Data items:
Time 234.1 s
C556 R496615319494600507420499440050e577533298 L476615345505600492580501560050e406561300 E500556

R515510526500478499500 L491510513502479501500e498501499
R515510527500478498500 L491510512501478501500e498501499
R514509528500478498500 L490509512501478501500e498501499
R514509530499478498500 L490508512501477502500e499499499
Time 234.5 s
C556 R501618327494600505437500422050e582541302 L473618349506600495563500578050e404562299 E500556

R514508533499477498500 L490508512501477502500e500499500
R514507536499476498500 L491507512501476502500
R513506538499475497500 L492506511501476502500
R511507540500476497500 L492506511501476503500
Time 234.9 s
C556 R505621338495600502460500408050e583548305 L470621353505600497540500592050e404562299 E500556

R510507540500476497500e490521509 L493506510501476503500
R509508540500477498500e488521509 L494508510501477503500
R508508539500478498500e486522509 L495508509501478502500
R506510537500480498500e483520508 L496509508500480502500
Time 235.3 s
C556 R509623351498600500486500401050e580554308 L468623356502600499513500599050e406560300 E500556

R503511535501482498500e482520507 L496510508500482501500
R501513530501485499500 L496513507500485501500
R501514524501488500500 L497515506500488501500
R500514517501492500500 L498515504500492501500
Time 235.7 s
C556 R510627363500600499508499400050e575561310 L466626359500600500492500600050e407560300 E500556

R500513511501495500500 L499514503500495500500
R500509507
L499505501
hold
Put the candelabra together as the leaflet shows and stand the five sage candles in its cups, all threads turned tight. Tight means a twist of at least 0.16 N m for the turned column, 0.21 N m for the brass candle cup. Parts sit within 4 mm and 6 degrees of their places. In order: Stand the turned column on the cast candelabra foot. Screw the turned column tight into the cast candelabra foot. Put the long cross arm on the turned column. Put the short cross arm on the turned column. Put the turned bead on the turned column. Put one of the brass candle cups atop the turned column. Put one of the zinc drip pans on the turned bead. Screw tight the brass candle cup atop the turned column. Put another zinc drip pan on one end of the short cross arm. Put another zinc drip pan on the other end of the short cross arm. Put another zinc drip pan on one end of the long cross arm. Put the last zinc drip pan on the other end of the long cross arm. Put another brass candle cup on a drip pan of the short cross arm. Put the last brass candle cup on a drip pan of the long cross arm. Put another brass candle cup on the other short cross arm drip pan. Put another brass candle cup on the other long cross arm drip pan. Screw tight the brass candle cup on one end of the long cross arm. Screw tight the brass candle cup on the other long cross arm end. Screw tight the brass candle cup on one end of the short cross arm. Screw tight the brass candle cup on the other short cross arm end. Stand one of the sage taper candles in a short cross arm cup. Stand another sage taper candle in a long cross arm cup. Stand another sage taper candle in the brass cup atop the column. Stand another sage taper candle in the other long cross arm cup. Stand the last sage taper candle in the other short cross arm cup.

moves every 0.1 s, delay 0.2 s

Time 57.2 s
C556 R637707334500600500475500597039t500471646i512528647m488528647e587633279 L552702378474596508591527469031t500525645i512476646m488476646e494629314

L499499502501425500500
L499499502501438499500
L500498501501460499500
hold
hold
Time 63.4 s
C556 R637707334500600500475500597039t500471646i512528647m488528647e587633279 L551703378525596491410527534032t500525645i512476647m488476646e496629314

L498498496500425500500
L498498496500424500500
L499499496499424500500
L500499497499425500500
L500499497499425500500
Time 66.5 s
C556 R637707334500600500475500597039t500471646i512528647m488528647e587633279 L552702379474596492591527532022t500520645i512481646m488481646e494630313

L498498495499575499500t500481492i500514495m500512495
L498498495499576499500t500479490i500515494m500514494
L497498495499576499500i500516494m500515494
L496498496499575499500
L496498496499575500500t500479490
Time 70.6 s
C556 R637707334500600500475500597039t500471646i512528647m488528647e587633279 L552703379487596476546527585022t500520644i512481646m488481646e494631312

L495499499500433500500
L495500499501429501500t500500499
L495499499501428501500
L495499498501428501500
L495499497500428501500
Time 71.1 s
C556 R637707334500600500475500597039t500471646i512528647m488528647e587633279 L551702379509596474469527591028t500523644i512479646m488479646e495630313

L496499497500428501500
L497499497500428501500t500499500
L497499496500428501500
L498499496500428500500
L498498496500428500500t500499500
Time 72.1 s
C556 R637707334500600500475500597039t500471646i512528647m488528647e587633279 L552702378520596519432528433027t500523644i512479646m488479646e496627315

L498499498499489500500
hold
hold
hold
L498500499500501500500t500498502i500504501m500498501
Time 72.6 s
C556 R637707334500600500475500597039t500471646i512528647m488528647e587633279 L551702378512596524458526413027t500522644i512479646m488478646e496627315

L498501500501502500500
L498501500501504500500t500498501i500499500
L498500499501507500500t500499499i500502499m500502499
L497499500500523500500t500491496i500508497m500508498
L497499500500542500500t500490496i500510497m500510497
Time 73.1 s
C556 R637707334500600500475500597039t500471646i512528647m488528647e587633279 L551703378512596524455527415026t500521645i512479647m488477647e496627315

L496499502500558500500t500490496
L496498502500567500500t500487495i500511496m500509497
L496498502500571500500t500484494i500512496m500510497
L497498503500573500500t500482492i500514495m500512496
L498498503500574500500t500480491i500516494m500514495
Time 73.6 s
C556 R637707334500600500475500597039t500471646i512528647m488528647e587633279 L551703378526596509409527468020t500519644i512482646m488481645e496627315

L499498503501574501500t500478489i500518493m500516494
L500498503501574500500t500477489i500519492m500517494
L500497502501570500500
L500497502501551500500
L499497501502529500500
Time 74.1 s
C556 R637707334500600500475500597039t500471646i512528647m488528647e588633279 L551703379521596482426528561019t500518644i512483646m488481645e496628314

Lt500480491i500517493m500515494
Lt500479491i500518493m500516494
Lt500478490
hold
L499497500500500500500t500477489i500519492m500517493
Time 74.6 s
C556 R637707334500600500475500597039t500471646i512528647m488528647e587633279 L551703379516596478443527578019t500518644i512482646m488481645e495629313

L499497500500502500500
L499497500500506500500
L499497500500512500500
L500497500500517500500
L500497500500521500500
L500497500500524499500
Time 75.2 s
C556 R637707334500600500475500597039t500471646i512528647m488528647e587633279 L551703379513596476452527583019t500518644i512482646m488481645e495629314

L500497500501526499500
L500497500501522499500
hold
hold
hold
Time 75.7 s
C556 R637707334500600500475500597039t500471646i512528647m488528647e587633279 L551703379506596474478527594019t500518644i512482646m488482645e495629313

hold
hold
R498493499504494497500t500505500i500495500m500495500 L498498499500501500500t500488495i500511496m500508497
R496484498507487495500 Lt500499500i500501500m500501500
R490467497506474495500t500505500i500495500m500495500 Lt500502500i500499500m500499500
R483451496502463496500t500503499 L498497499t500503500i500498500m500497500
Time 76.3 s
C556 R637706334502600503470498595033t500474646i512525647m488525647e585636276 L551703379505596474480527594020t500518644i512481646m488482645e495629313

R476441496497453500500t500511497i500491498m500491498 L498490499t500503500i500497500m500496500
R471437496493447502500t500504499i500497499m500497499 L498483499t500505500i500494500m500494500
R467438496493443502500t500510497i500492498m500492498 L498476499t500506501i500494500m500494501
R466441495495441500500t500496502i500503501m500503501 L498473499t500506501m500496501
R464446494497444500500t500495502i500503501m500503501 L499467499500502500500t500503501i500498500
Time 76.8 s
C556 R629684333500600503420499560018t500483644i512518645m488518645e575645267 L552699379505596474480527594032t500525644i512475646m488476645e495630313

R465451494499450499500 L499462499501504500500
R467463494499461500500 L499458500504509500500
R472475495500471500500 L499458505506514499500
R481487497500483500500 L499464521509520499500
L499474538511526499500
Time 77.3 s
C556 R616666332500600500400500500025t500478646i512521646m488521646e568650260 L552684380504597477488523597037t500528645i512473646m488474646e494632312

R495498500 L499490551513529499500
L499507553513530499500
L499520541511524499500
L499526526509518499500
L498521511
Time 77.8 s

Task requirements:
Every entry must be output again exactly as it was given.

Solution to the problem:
Time 234.1 s
C556 R496615319494600507420499440050e577533298 L476615345505600492580501560050e406561300 E500556

R515510526500478499500 L491510513502479501500e498501499
R515510527500478498500 L491510512501478501500e498501499
R514509528500478498500 L490509512501478501500e498501499
R514509530499478498500 L490508512501477502500e499499499
Time 234.5 s
C556 R501618327494600505437500422050e582541302 L473618349506600495563500578050e404562299 E500556

R514508533499477498500 L490508512501477502500e500499500
R514507536499476498500 L491507512501476502500
R513506538499475497500 L492506511501476502500
R511507540500476497500 L492506511501476503500
Time 234.9 s
C556 R505621338495600502460500408050e583548305 L470621353505600497540500592050e404562299 E500556

R510507540500476497500e490521509 L493506510501476503500
R509508540500477498500e488521509 L494508510501477503500
R508508539500478498500e486522509 L495508509501478502500
R506510537500480498500e483520508 L496509508500480502500
Time 235.3 s
C556 R509623351498600500486500401050e580554308 L468623356502600499513500599050e406560300 E500556

R503511535501482498500e482520507 L496510508500482501500
R501513530501485499500 L496513507500485501500
R501514524501488500500 L497515506500488501500
R500514517501492500500 L498515504500492501500
Time 235.7 s
C556 R510627363500600499508499400050e575561310 L466626359500600500492500600050e407560300 E500556

R500513511501495500500 L499514503500495500500
R500509507
L499505501
hold
Put the candelabra together as the leaflet shows and stand the five sage candles in its cups, all threads turned tight. Tight means a twist of at least 0.16 N m for the turned column, 0.21 N m for the brass candle cup. Parts sit within 4 mm and 6 degrees of their places. In order: Stand the turned column on the cast candelabra foot. Screw the turned column tight into the cast candelabra foot. Put the long cross arm on the turned column. Put the short cross arm on the turned column. Put the turned bead on the turned column. Put one of the brass candle cups atop the turned column. Put one of the zinc drip pans on the turned bead. Screw tight the brass candle cup atop the turned column. Put another zinc drip pan on one end of the short cross arm. Put another zinc drip pan on the other end of the short cross arm. Put another zinc drip pan on one end of the long cross arm. Put the last zinc drip pan on the other end of the long cross arm. Put another brass candle cup on a drip pan of the short cross arm. Put the last brass candle cup on a drip pan of the long cross arm. Put another brass candle cup on the other short cross arm drip pan. Put another brass candle cup on the other long cross arm drip pan. Screw tight the brass candle cup on one end of the long cross arm. Screw tight the brass candle cup on the other long cross arm end. Screw tight the brass candle cup on one end of the short cross arm. Screw tight the brass candle cup on the other short cross arm end. Stand one of the sage taper candles in a short cross arm cup. Stand another sage taper candle in a long cross arm cup. Stand another sage taper candle in the brass cup atop the column. Stand another sage taper candle in the other long cross arm cup. Stand the last sage taper candle in the other short cross arm cup.

moves every 0.1 s, delay 0.2 s

Time 57.2 s
C556 R637707334500600500475500597039t500471646i512528647m488528647e587633279 L552702378474596508591527469031t500525645i512476646m488476646e494629314

L499499502501425500500
L499499502501438499500
L500498501501460499500
hold
hold
Time 63.4 s
C556 R637707334500600500475500597039t500471646i512528647m488528647e587633279 L551703378525596491410527534032t500525645i512476647m488476646e496629314

L498498496500425500500
L498498496500424500500
L499499496499424500500
L500499497499425500500
L500499497499425500500
Time 66.5 s
C556 R637707334500600500475500597039t500471646i512528647m488528647e587633279 L552702379474596492591527532022t500520645i512481646m488481646e494630313

L498498495499575499500t500481492i500514495m500512495
L498498495499576499500t500479490i500515494m500514494
L497498495499576499500i500516494m500515494
L496498496499575499500
L496498496499575500500t500479490
Time 70.6 s
C556 R637707334500600500475500597039t500471646i512528647m488528647e587633279 L552703379487596476546527585022t500520644i512481646m488481646e494631312

L495499499500433500500
L495500499501429501500t500500499
L495499499501428501500
L495499498501428501500
L495499497500428501500
Time 71.1 s
C556 R637707334500600500475500597039t500471646i512528647m488528647e587633279 L551702379509596474469527591028t500523644i512479646m488479646e495630313

L496499497500428501500
L497499497500428501500t500499500
L497499496500428501500
L498499496500428500500
L498498496500428500500t500499500
Time 72.1 s
C556 R637707334500600500475500597039t500471646i512528647m488528647e587633279 L552702378520596519432528433027t500523644i512479646m488479646e496627315

L498499498499489500500
hold
hold
hold
L498500499500501500500t500498502i500504501m500498501
Time 72.6 s
C556 R637707334500600500475500597039t500471646i512528647m488528647e587633279 L551702378512596524458526413027t500522644i512479646m488478646e496627315

L498501500501502500500
L498501500501504500500t500498501i500499500
L498500499501507500500t500499499i500502499m500502499
L497499500500523500500t500491496i500508497m500508498
L497499500500542500500t500490496i500510497m500510497
Time 73.1 s
C556 R637707334500600500475500597039t500471646i512528647m488528647e587633279 L551703378512596524455527415026t500521645i512479647m488477647e496627315

L496499502500558500500t500490496
L496498502500567500500t500487495i500511496m500509497
L496498502500571500500t500484494i500512496m500510497
L497498503500573500500t500482492i500514495m500512496
L498498503500574500500t500480491i500516494m500514495
Time 73.6 s
C556 R637707334500600500475500597039t500471646i512528647m488528647e587633279 L551703378526596509409527468020t500519644i512482646m488481645e496627315

L499498503501574501500t500478489i500518493m500516494
L500498503501574500500t500477489i500519492m500517494
L500497502501570500500
L500497502501551500500
L499497501502529500500
Time 74.1 s
C556 R637707334500600500475500597039t500471646i512528647m488528647e588633279 L551703379521596482426528561019t500518644i512483646m488481645e496628314

Lt500480491i500517493m500515494
Lt500479491i500518493m500516494
Lt500478490
hold
L499497500500500500500t500477489i500519492m500517493
Time 74.6 s
C556 R637707334500600500475500597039t500471646i512528647m488528647e587633279 L551703379516596478443527578019t500518644i512482646m488481645e495629313

L499497500500502500500
L499497500500506500500
L499497500500512500500
L500497500500517500500
L500497500500521500500
L500497500500524499500
Time 75.2 s
C556 R637707334500600500475500597039t500471646i512528647m488528647e587633279 L551703379513596476452527583019t500518644i512482646m488481645e495629314

L500497500501526499500
L500497500501522499500
hold
hold
hold
Time 75.7 s
C556 R637707334500600500475500597039t500471646i512528647m488528647e587633279 L551703379506596474478527594019t500518644i512482646m488482645e495629313

hold
hold
R498493499504494497500t500505500i500495500m500495500 L498498499500501500500t500488495i500511496m500508497
R496484498507487495500 Lt500499500i500501500m500501500
R490467497506474495500t500505500i500495500m500495500 Lt500502500i500499500m500499500
R483451496502463496500t500503499 L498497499t500503500i500498500m500497500
Time 76.3 s
C556 R637706334502600503470498595033t500474646i512525647m488525647e585636276 L551703379505596474480527594020t500518644i512481646m488482645e495629313

R476441496497453500500t500511497i500491498m500491498 L498490499t500503500i500497500m500496500
R471437496493447502500t500504499i500497499m500497499 L498483499t500505500i500494500m500494500
R467438496493443502500t500510497i500492498m500492498 L498476499t500506501i500494500m500494501
R466441495495441500500t500496502i500503501m500503501 L498473499t500506501m500496501
R464446494497444500500t500495502i500503501m500503501 L499467499500502500500t500503501i500498500
Time 76.8 s
C556 R629684333500600503420499560018t500483644i512518645m488518645e575645267 L552699379505596474480527594032t500525644i512475646m488476645e495630313

R465451494499450499500 L499462499501504500500
R467463494499461500500 L499458500504509500500
R472475495500471500500 L499458505506514499500
R481487497500483500500 L499464521509520499500
L499474538511526499500
Time 77.3 s
C556 R616666332500600500400500500025t500478646i512521646m488521646e568650260 L552684380504597477488523597037t500528645i512473646m488474646e494632312

R495498500 L499490551513529499500
L499507553513530499500
L499520541511524499500
L499526526509518499500
L498521511
Time 77.8 s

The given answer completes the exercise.